Sri Lanka’s present exports lull is due to many reasons but chiefly a throwback from the global market fall-and achieving national export targets is not a journey of a sole institution but requires a collaborative, cross-sectoral push, as stressed by the new Chairperson of Exports Development Board on 05 November. “Exports are coming down due to various reasons, but chiefly since the global markets have come down-it’s not EDB alone. The Council of Ministers was a beautiful mechanism” announced Indira Malwatte (new Chairperson of EDB) on 05 November.
SLEDB new Chairperson Malwatte was addressing the rank and file of EDB during her first official appearance as the Chairperson on the morning of 05 November at DHPL Auditorium of EDB-NDB building.

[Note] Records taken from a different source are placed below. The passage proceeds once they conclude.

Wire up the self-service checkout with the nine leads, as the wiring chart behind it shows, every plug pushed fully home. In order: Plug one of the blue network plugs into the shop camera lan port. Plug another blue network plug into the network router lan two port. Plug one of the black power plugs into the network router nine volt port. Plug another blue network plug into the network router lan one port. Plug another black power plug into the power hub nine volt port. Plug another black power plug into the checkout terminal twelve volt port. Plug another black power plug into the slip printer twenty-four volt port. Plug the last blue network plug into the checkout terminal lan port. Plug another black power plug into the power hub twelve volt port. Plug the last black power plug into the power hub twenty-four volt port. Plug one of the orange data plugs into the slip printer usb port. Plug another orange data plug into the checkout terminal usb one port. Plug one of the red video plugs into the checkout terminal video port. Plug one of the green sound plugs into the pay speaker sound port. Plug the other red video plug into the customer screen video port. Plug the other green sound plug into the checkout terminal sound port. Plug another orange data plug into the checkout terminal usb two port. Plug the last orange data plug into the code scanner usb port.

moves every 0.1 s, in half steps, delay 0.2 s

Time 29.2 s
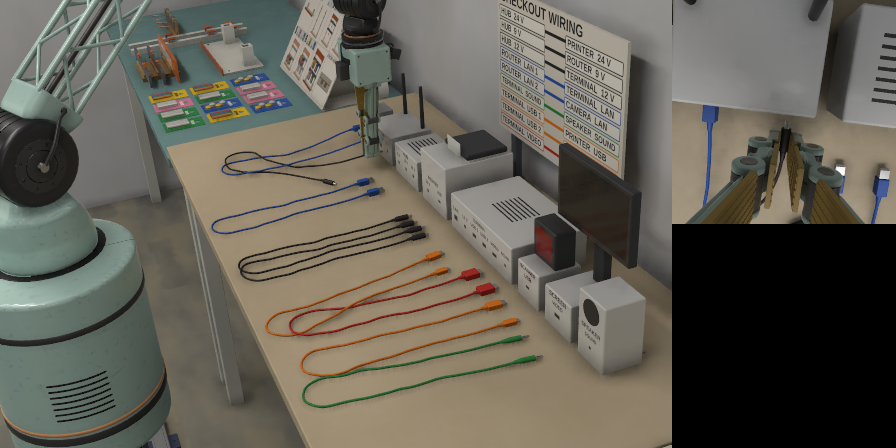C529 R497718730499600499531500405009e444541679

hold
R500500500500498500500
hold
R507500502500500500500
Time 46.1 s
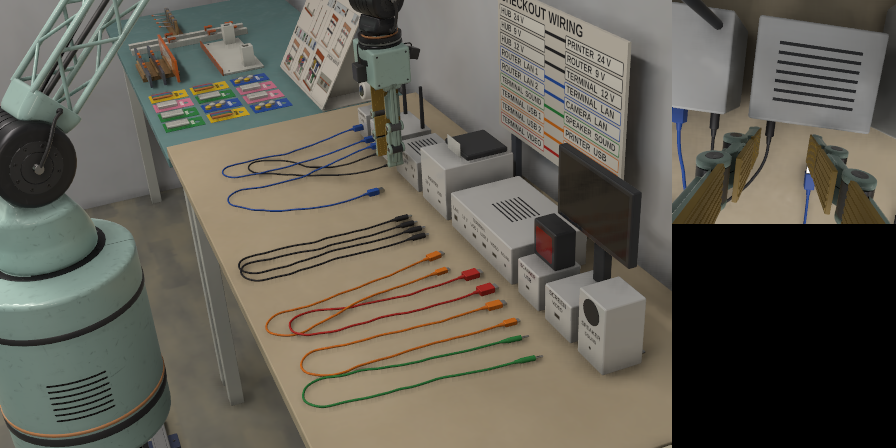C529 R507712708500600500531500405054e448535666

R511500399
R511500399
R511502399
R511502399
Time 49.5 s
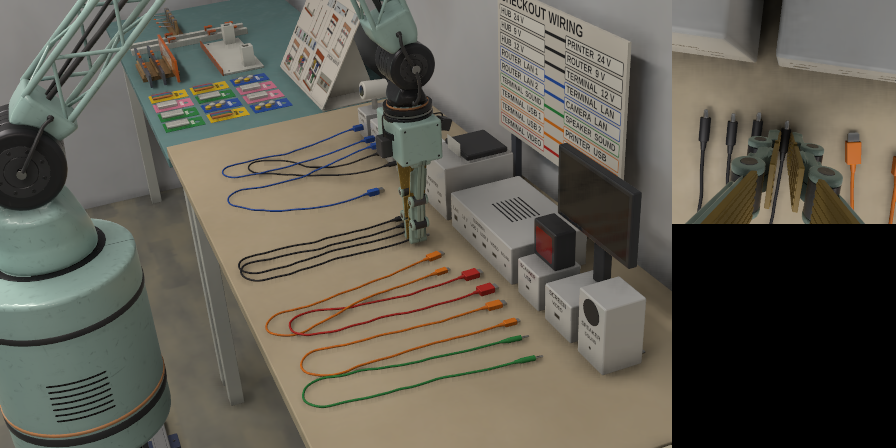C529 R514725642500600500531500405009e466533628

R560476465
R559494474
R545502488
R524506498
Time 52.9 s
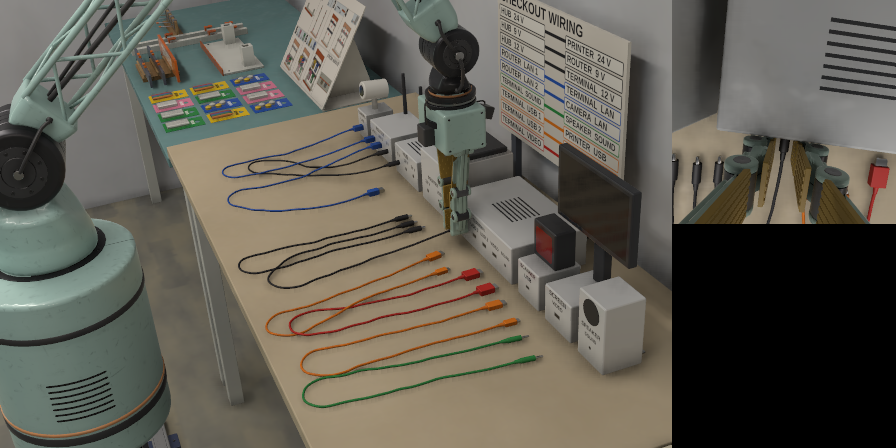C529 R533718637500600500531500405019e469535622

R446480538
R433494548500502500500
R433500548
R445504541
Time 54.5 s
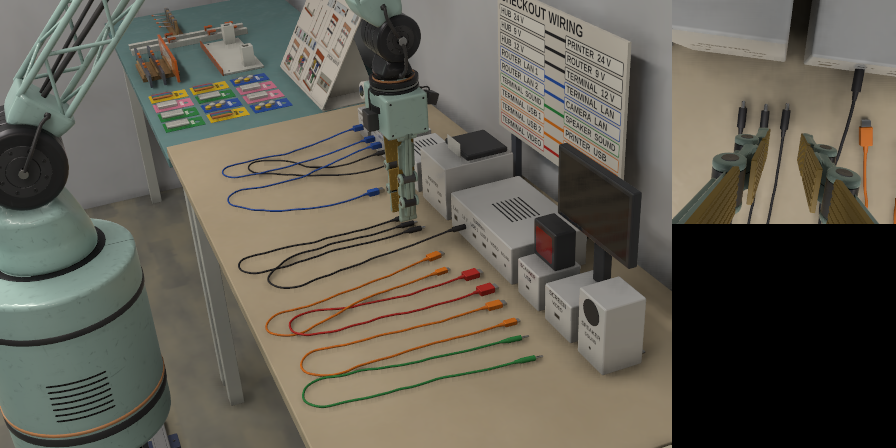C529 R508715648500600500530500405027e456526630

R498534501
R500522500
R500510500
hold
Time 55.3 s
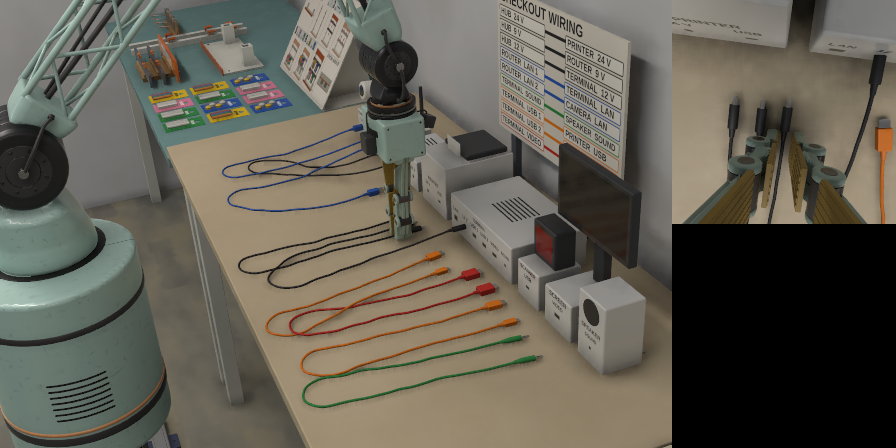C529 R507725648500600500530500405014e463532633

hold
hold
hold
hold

“Exports are coming down due to various reasons, chiefly because the global markets have come down-it’s not EDB alone, which I had the privilege to explain to the President Maithripala Sirisena on 04 November evening-and I stressed him the need for collaborative, multi sectoral approach in the planned development efforts to lift our exports. I urged HE the President to give prominence to exports and called for his help to enlist all the sectoral ministries and institutions to meet national targets.
The Export Development Council of Ministers (EDCM) was a beautiful mechanism where Ministers from sectors that directly linked to exports sat and formulated targets themselves” said Chairperson Malwatte and added: “Today’s event is like coming home for me. My break from EDB for ten years is, I think, a blessing in disguise. Before I left the EDB previously, as an EDB official I was instructing exporters what they should be doing to export but when I left EDB and started to successfully export fresh Lankan strawberries to the multinational retailer Marks & Spencer, a benchmark achievement, I experienced the user side of exports-sending such a perishable is a very difficult task to a (quality conscious) market like the UK. As an exporter, I saw the problems faced by the exporters including the bureaucracy, and my ten years away from EDB but exposure in the private sector gave me the needed understanding to come back to lead the EDB. I am here to bring back the glory of EDB and our exports. I am pleased that I have a good, motivated team here.”
According to the EDB mandate, the EDB Chairman is supported by sixteen members, including the Secretaries of Ministries represented in the Export Development Council of Ministers (EDCM).
OECD reported that the biggest YoY decline in exports of Emerging Markets (EM) since 2008/09 crisis was recorded this March -where EM exports crashed by 13.5%.